I have decided to improve my life and protect my peace by being rude to others. I am taking a vow of impoliteness. But only when it is warranted

Why are they allowed to ask me why I don’t have children when I’m not allowed to ask how they split their emotional and domestic labour with their wife. Can I ask her if they still have sex or if she now views him as another child to pick after?

I suppose I am allowed but I would be considered rude.

The rudeness rule only flows one way: people are okay to ask me if I think abstaining from having a kid is selfish. It is not okay for me to ask them why they had more children than they could afford comfortably.

Which is a bit unfair given my selfish, barren tax dollars go towards paying the universal Child Benefit payment, supporting other people’s offspring to the tune of €140 per sprog, per month.
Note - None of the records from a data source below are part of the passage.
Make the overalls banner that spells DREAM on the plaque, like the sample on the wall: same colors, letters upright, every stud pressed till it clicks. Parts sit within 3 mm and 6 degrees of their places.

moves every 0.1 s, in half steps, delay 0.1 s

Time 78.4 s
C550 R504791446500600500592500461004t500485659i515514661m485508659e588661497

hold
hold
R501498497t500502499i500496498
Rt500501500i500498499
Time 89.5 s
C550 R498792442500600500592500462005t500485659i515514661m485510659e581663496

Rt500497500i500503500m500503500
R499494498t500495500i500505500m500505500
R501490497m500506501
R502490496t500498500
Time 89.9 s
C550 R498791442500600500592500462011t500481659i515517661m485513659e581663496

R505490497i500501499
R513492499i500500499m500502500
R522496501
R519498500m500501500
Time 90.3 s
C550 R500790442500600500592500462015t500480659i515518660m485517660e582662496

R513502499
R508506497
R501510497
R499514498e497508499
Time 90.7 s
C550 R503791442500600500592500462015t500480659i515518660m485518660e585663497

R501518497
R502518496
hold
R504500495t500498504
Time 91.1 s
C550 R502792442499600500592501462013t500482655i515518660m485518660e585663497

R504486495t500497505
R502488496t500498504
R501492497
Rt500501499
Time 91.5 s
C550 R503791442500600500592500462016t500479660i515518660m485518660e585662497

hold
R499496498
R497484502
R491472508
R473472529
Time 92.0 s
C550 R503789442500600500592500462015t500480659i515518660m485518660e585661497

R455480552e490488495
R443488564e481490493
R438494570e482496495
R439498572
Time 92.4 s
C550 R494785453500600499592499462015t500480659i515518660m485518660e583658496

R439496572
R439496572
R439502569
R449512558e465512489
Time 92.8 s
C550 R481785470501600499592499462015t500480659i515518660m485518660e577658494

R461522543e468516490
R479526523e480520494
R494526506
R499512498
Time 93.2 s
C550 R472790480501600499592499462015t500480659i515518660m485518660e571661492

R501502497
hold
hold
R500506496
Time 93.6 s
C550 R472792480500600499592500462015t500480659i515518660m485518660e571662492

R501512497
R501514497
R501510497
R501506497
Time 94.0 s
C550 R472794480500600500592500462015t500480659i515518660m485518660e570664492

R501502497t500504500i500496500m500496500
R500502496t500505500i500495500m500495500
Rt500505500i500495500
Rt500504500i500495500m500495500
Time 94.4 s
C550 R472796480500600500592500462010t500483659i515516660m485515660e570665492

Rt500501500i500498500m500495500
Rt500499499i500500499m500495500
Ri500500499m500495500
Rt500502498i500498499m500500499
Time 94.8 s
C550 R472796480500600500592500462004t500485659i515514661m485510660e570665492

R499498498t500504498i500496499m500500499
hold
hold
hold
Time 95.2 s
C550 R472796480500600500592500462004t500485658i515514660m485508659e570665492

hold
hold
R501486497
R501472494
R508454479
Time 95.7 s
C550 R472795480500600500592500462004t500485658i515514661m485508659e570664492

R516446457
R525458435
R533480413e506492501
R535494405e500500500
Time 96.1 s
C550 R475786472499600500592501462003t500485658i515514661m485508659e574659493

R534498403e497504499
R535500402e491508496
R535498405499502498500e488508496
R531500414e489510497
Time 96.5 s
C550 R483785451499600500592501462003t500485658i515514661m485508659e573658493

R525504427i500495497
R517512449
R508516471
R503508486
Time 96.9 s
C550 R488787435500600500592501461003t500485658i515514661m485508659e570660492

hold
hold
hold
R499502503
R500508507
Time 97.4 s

It isn’t even means tested, so I’m probably subsidising the dressage lessons of some kid called Tarquin from my rented house furnished with glasses “borrowed” from the pub.

It is universally acknowledged that we are still allowed to make resolutions for the new year in March because the year has barely got out of bed yet and if it has it’s still wearing its pyjamas while hunting for a pair of clean undies to wear.

I have decided to improve my life and protect my peace by being rude to others. I am taking a vow of impoliteness. But only when it is warranted. I won’t be going around shoving slow-walking schoolchildren down the escalators at St Stephen’s Green shopping centre or flipping off elderly ladies who say hello to me at the bus stop.

It’s just that if someone asks me an impolite question about something that has nothing to do with them, I’ll be ready with a response. I don’t have children because it would interfere with my life purpose (being left alone and eating biscuits). But I have never asked anyone to justify why they decided to have kids (was it boredom? You weren’t allowed a dog in your apartment? You wanted someone to watch telly with?) Maybe we need to start.